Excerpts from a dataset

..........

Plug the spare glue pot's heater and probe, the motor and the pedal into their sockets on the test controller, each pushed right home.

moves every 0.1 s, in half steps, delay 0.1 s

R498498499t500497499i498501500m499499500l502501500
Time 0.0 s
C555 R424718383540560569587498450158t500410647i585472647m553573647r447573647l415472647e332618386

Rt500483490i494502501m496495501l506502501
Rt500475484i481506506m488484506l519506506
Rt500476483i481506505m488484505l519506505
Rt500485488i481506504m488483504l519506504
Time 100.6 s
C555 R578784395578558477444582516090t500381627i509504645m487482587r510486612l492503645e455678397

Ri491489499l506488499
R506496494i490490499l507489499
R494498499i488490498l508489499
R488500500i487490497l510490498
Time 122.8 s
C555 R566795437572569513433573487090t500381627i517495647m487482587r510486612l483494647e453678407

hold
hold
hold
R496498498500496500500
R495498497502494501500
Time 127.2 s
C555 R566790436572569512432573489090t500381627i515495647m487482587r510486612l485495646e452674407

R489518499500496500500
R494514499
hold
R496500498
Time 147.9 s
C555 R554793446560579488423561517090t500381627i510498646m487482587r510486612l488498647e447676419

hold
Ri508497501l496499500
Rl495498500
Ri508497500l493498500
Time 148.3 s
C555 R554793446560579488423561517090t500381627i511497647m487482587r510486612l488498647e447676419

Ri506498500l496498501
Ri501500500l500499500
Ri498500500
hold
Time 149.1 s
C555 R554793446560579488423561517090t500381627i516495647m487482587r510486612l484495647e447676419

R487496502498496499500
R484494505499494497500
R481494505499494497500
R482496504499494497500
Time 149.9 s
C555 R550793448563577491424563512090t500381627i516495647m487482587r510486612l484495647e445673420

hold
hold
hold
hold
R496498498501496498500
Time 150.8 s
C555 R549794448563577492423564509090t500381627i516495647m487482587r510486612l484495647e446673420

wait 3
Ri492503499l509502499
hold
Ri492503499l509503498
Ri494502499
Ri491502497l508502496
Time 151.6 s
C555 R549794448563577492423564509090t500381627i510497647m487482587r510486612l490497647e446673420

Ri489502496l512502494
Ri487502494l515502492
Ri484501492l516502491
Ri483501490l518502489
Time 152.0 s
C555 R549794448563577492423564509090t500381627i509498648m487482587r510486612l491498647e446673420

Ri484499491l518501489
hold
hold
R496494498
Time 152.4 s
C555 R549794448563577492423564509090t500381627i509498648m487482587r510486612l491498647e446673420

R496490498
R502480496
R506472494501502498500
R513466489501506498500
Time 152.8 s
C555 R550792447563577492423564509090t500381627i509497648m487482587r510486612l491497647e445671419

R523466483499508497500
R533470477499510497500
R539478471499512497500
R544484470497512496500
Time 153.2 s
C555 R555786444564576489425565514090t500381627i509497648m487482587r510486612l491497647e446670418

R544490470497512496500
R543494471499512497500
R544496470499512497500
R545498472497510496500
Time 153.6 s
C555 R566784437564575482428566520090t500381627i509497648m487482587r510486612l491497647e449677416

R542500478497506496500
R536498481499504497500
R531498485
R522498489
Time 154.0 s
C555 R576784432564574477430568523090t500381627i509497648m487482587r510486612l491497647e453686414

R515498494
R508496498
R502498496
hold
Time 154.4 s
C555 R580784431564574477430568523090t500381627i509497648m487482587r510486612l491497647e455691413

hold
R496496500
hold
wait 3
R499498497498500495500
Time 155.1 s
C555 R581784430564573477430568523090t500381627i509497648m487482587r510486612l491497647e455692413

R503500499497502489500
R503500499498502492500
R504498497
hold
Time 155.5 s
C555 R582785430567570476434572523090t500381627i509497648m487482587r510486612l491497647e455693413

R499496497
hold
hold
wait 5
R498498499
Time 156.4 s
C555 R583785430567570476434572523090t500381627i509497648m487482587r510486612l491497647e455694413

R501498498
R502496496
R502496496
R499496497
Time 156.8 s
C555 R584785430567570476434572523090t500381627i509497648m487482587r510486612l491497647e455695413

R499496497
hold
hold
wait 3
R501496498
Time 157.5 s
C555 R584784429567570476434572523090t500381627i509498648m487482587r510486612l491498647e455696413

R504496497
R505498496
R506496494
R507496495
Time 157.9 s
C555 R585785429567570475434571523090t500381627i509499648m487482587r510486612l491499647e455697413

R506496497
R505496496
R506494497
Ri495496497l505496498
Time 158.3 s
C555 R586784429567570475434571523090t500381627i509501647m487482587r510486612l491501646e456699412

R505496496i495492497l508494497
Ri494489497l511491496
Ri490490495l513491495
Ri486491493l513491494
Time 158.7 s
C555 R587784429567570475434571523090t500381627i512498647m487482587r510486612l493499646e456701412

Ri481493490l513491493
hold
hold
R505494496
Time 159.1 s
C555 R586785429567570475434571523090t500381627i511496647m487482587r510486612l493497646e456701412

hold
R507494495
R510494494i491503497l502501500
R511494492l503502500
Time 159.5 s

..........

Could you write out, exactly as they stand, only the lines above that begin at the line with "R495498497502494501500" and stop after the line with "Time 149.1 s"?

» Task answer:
R495498497502494501500
Time 127.2 s
C555 R566790436572569512432573489090t500381627i515495647m487482587r510486612l485495646e452674407

R489518499500496500500
R494514499
hold
R496500498
Time 147.9 s
C555 R554793446560579488423561517090t500381627i510498646m487482587r510486612l488498647e447676419

hold
Ri508497501l496499500
Rl495498500
Ri508497500l493498500
Time 148.3 s
C555 R554793446560579488423561517090t500381627i511497647m487482587r510486612l488498647e447676419

Ri506498500l496498501
Ri501500500l500499500
Ri498500500
hold
Time 149.1 s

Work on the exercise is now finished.